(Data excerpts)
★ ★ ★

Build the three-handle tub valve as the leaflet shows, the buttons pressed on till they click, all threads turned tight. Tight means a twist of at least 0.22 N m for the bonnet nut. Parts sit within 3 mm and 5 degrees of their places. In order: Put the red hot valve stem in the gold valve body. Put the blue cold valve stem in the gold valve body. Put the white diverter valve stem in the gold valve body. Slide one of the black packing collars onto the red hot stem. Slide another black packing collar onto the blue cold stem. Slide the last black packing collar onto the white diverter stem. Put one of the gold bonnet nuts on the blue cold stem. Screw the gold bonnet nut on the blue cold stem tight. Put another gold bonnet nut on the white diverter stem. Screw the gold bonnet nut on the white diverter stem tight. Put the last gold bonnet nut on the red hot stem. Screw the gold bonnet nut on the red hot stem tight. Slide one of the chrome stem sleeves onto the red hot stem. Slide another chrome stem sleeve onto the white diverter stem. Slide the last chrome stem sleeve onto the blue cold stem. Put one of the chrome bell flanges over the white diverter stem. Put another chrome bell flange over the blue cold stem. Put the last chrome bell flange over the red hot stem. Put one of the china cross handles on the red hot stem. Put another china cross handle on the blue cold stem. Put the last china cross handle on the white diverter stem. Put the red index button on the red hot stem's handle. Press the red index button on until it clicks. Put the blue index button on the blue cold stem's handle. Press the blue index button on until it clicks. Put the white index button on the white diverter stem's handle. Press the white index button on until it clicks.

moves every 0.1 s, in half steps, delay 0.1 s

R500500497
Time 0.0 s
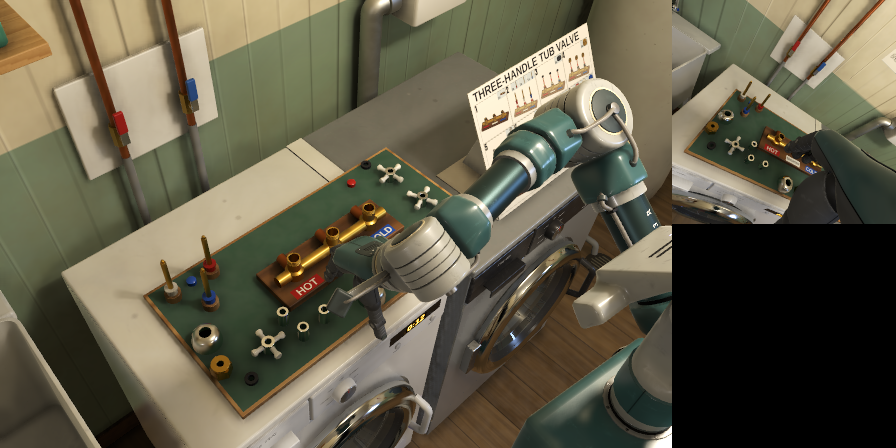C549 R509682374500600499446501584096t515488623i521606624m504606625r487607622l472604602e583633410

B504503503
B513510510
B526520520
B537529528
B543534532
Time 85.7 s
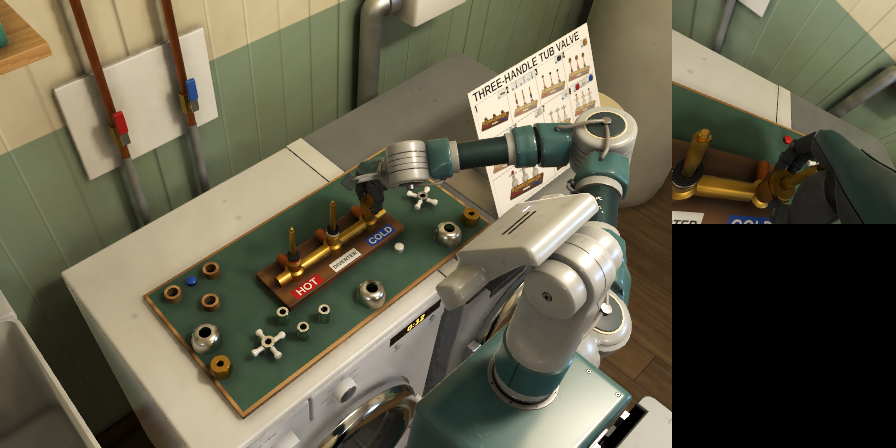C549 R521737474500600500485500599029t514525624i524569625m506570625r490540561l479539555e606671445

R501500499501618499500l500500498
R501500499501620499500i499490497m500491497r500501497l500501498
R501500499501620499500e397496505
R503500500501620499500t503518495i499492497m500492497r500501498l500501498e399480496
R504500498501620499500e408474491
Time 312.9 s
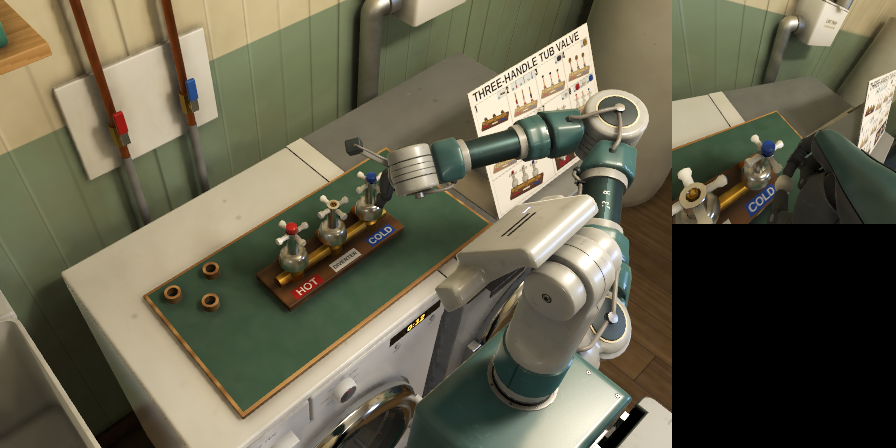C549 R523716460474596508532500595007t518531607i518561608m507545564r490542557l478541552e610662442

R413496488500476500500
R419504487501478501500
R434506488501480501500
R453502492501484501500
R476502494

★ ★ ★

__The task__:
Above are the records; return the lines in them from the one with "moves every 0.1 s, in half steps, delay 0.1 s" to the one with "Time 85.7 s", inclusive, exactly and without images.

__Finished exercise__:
moves every 0.1 s, in half steps, delay 0.1 s

R500500497
Time 0.0 s
C549 R509682374500600499446501584096t515488623i521606624m504606625r487607622l472604602e583633410

B504503503
B513510510
B526520520
B537529528
B543534532
Time 85.7 s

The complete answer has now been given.